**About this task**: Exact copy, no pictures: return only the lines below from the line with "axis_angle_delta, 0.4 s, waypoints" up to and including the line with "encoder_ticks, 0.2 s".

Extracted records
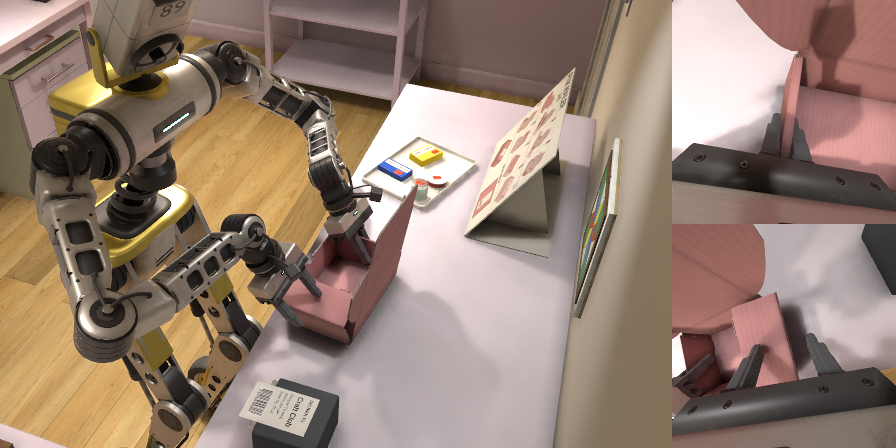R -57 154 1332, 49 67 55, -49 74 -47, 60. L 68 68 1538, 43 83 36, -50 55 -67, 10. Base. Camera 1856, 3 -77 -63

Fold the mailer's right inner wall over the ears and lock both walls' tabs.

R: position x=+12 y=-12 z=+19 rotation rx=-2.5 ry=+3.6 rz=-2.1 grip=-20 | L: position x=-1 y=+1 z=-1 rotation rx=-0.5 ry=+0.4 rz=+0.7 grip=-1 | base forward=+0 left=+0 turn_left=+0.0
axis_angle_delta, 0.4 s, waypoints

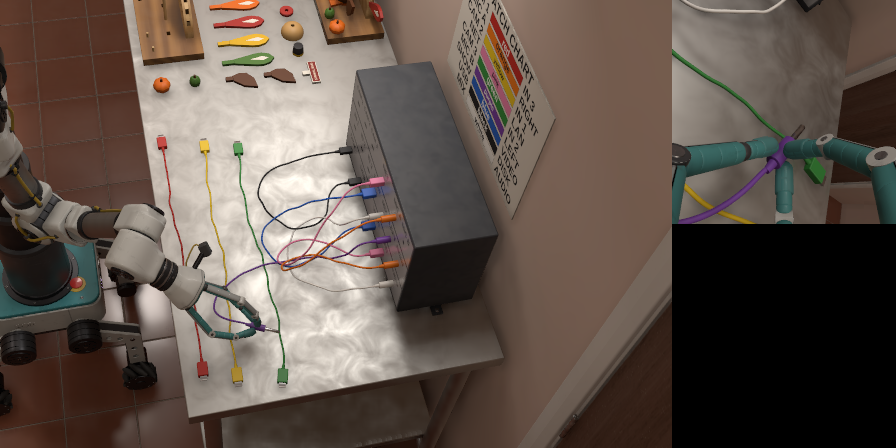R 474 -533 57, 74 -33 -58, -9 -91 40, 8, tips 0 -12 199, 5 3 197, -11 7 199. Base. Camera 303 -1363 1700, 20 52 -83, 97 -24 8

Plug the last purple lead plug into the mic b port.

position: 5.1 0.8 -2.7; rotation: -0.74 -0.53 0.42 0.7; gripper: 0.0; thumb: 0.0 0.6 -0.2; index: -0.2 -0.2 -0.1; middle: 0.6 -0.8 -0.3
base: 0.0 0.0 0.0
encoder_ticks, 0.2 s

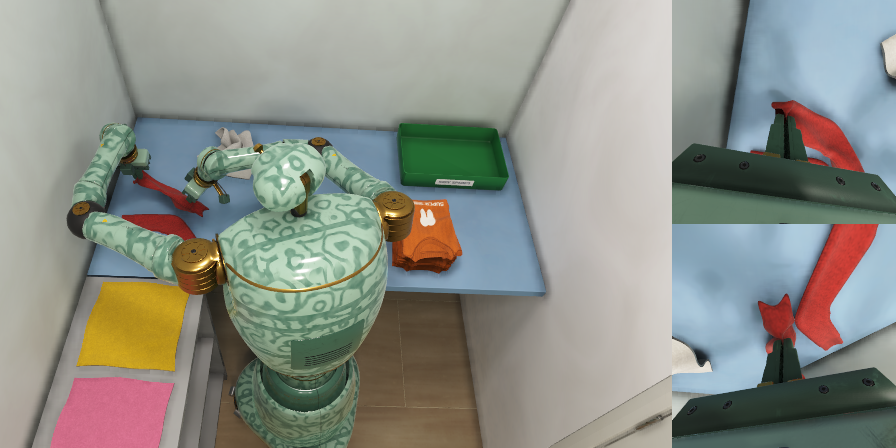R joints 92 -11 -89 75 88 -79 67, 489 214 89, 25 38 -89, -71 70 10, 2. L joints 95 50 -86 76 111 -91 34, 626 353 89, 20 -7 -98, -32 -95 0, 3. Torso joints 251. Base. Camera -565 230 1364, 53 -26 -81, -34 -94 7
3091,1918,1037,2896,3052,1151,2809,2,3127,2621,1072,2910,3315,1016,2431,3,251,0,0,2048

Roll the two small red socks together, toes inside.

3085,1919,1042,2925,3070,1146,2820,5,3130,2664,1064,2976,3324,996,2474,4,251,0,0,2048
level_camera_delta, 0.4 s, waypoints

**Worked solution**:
axis_angle_delta, 0.4 s, waypoints

R 474 -533 57, 74 -33 -58, -9 -91 40, 8, tips 0 -12 199, 5 3 197, -11 7 199. Base. Camera 303 -1363 1700, 20 52 -83, 97 -24 8

Plug the last purple lead plug into the mic b port.

position: 5.1 0.8 -2.7; rotation: -0.74 -0.53 0.42 0.7; gripper: 0.0; thumb: 0.0 0.6 -0.2; index: -0.2 -0.2 -0.1; middle: 0.6 -0.8 -0.3
base: 0.0 0.0 0.0
encoder_ticks, 0.2 s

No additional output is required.